Eve stared, “Now what? I get it. You called Claire's dying like that ‘good luck.' Honey, you're only human and, after all, you didn't kill her. What was it she died of, again?”

Marjorie's eyes glazed. For a moment it seemed that the magic words, the long Latin name was lost. She fished frantically for it, her throat working. It was always this way; this always happened. Every time anyone asked her what Claire had died of, she went blank. Each time there was the moment when she couldn't remember the name of the disease and would have to explain that whatever the name was, it meant sudden, unexplained death in a hitherto healthy person, from sudden stimuli, which meant shock, excitement, something. The words came to her lips. “Status thymicolymphaticus, Eve.”

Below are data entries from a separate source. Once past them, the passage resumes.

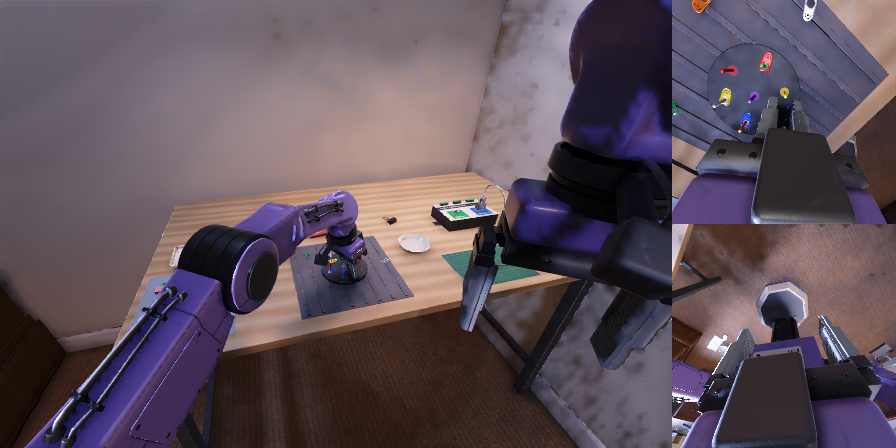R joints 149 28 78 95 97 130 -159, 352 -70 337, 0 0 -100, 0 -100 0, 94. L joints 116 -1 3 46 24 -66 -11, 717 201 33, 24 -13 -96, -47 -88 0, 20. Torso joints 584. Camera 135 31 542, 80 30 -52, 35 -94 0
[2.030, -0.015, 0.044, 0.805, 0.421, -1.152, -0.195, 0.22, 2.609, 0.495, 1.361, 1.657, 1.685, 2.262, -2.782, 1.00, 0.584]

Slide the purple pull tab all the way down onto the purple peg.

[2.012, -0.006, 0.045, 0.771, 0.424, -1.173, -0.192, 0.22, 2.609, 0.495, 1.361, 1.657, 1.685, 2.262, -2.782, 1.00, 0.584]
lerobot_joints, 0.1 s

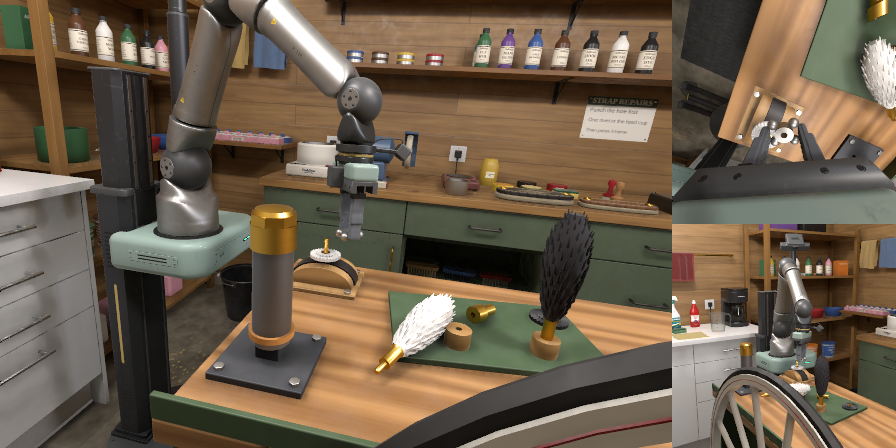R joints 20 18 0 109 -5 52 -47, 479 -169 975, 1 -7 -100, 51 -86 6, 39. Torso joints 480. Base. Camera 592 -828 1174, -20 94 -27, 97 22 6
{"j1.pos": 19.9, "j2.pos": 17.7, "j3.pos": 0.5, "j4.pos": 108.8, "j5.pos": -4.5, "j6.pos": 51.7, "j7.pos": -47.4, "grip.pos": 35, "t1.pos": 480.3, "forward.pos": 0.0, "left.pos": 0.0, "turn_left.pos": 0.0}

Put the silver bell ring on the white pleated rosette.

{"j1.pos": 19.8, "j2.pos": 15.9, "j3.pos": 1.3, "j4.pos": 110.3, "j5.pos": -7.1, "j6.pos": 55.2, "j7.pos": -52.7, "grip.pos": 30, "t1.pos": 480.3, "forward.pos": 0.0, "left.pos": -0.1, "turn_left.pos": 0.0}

“Status what? I never heard of it, did you?” She shrugged. “I guess it isn't necessary to be formally introduced to a disease to have it kill you.”

“No.” Marjorie said. “No, Eve.”

“Status—well, it has nothing to do with us, has it?”

“I didn't even want her to die,” Marjorie said. “I didn't wish it, I mean. Eve, honestly, I've searched my heart, but even when I went away and was never going to see Charles again, I just accepted it. I wasn't bitter when Claire took Charles away from me in the first place. I guess I sort of expected it. She had taken so many things before that.”

“Claire rather enjoyed taking things from you, Margie.”

“No, things came to her naturally.”

“I know it doesn't do to talk evil of the dead, but our friend Claire was rather a bitch.”

“Oh, don't, Eve!”

“Well, I'll say this, even if she had known about you and Charles—”

“She didn't know. She died without knowing. I'm glad of that.”

“Well, even if she had found out about the baby coming, she never would have given Charles up to you, divorced him or anything.”

“I guess not.” It was good to talk about it. She and Charles never talked about it. Things came up often; it was natural that things should come up about Claire often, but there was always this immediate impulse to batten them down. Was that natural or unnatural? Eve's husband said she should be more curious, but he didn't know. He didn't know what? Nothing. Nothing.